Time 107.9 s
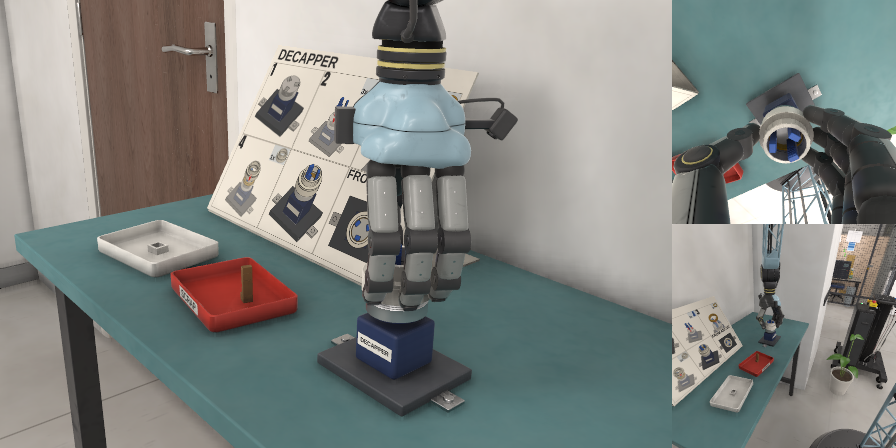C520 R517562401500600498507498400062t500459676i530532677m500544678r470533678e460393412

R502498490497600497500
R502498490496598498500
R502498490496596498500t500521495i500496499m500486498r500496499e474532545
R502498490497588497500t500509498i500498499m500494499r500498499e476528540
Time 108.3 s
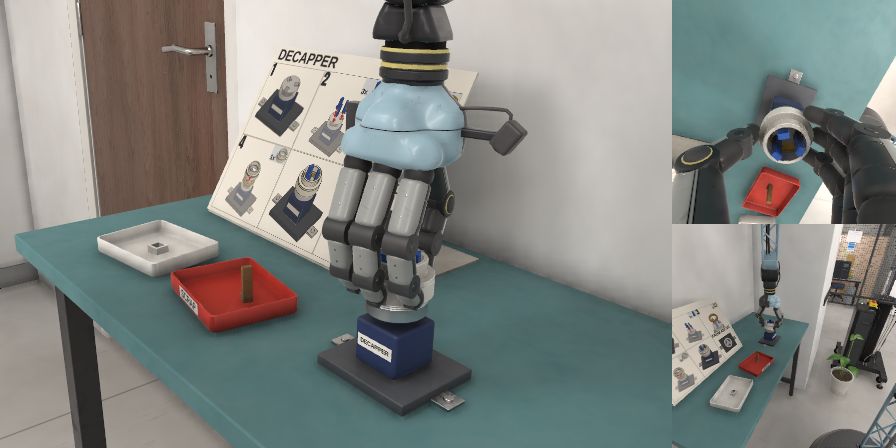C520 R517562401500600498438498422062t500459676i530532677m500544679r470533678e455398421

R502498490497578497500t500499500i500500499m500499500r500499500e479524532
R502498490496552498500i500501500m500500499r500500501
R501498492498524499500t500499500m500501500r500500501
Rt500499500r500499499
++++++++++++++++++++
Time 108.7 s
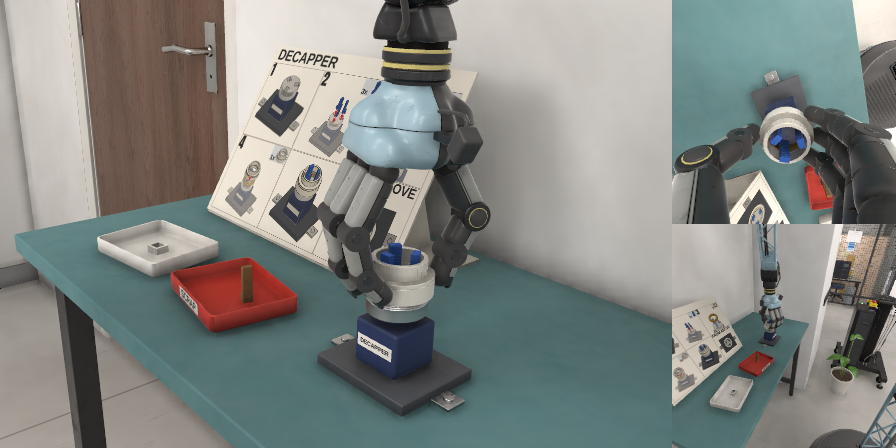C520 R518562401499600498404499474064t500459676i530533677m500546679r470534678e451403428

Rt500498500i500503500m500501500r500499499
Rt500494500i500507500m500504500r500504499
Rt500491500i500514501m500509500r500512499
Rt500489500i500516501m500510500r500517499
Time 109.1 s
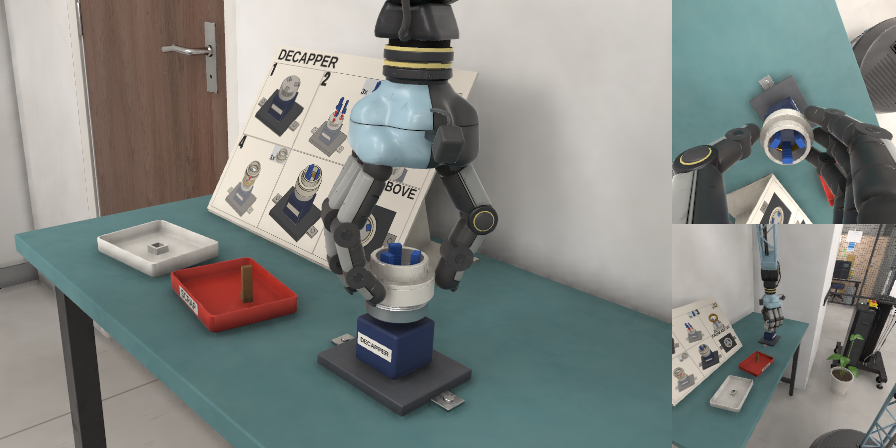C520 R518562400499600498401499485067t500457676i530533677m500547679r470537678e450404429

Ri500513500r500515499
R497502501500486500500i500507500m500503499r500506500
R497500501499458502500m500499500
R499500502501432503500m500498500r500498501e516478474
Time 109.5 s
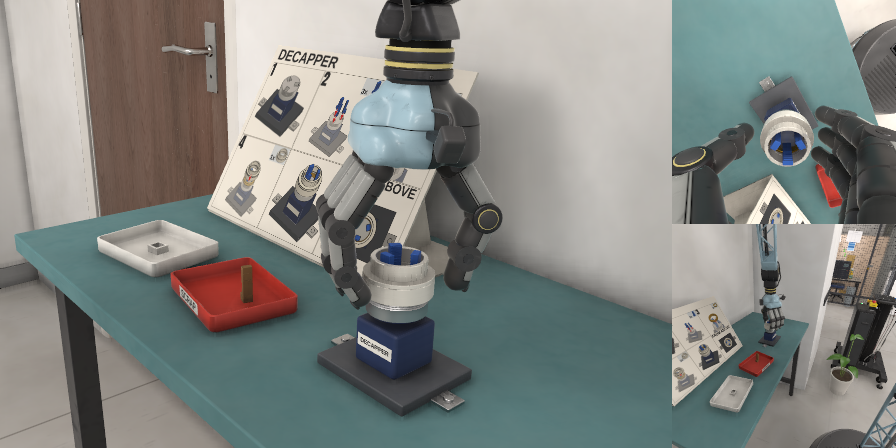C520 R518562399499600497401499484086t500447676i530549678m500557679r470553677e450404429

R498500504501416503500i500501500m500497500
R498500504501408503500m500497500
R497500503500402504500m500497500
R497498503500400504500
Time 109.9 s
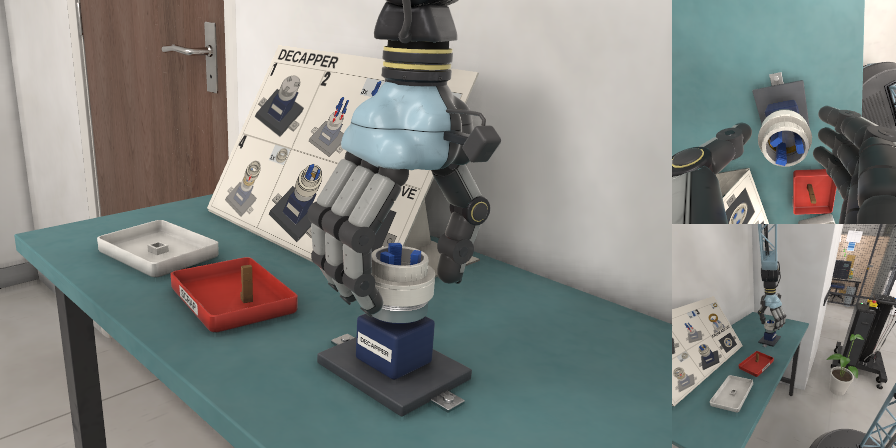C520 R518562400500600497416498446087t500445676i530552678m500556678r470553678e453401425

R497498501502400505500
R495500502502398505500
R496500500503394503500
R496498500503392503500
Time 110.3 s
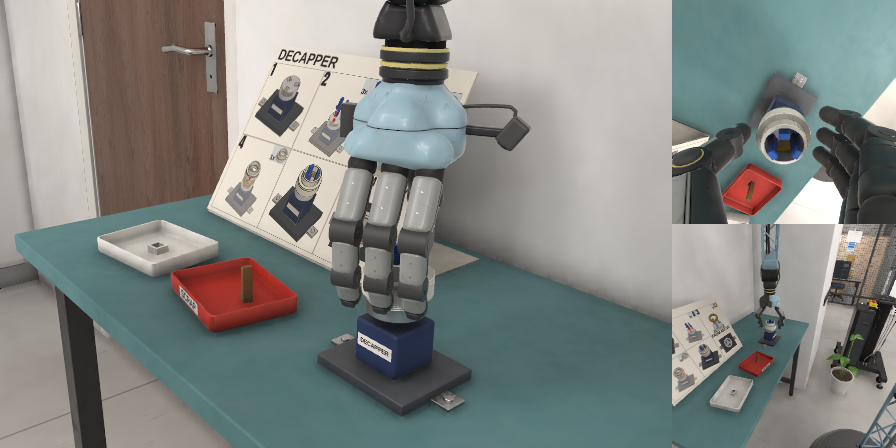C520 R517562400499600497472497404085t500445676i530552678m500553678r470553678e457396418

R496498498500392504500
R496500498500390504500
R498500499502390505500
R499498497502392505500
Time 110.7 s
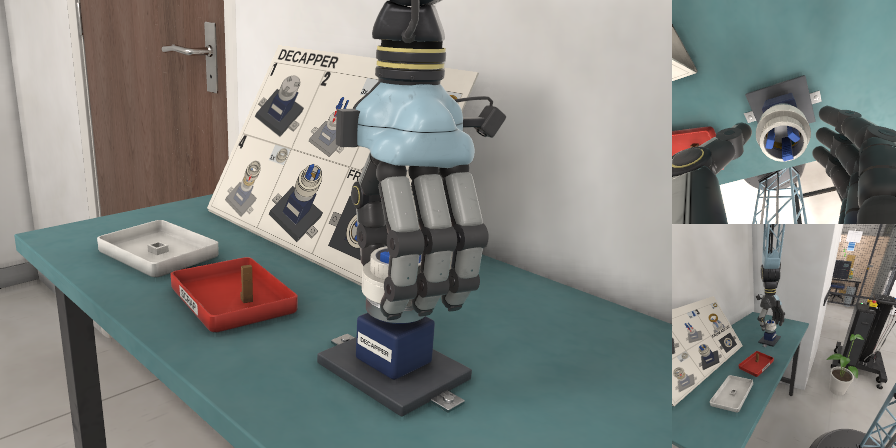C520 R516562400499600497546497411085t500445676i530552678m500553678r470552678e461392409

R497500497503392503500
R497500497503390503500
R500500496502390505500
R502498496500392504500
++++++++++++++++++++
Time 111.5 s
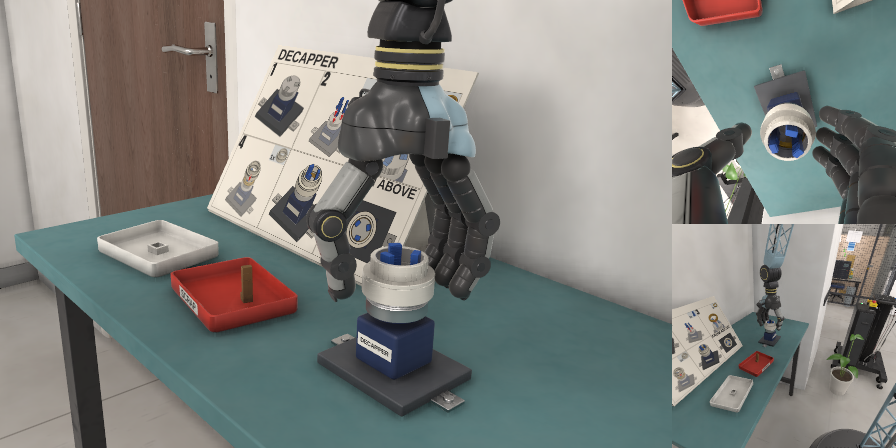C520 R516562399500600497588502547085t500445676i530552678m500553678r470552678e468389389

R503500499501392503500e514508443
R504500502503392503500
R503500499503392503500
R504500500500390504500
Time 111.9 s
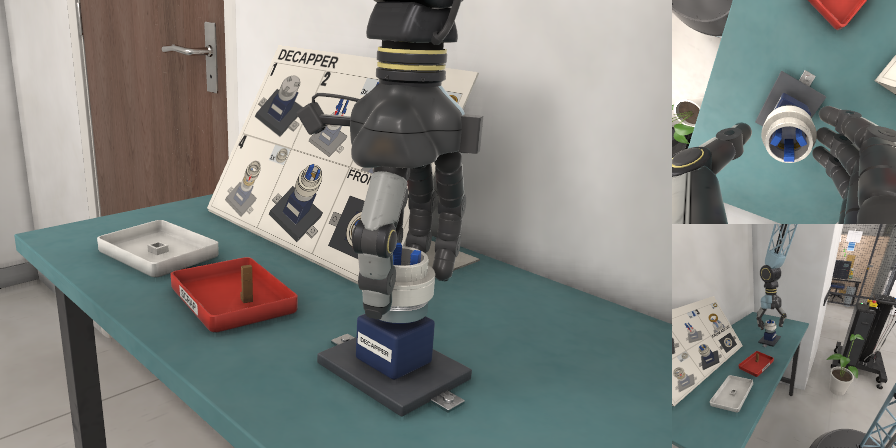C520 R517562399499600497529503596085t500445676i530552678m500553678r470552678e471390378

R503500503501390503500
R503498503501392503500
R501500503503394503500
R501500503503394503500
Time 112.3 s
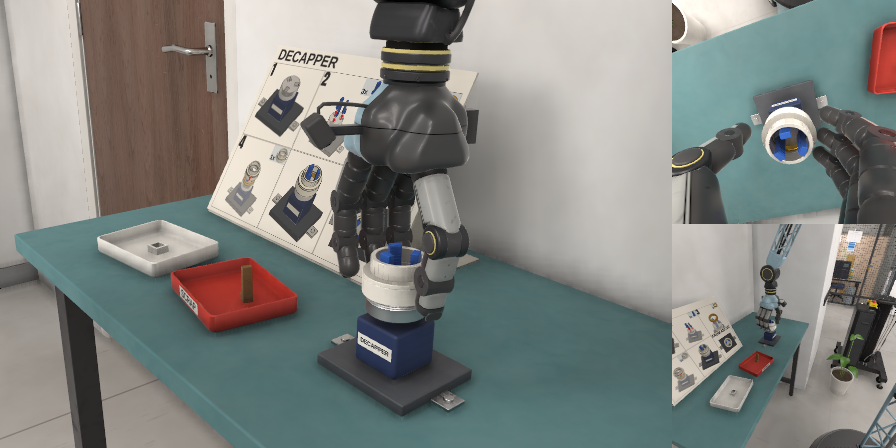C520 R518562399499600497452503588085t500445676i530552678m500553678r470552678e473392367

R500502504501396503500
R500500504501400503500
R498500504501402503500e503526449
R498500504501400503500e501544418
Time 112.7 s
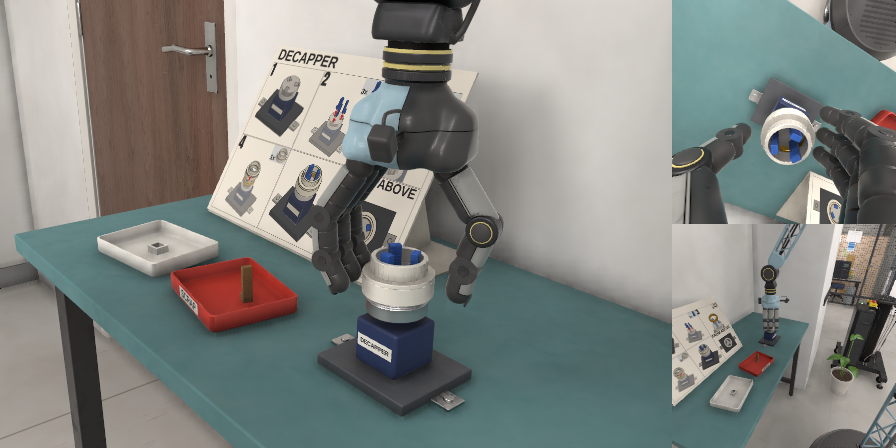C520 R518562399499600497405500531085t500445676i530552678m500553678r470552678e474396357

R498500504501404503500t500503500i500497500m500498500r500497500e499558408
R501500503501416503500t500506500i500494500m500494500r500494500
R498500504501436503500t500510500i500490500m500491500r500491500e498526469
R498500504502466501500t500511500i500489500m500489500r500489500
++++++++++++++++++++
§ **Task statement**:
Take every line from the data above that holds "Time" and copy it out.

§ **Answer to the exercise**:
Time 107.9 s
Time 108.3 s
Time 108.7 s
Time 109.1 s
Time 109.5 s
Time 109.9 s
Time 110.3 s
Time 110.7 s
Time 111.5 s
Time 111.9 s
Time 112.3 s
Time 112.7 s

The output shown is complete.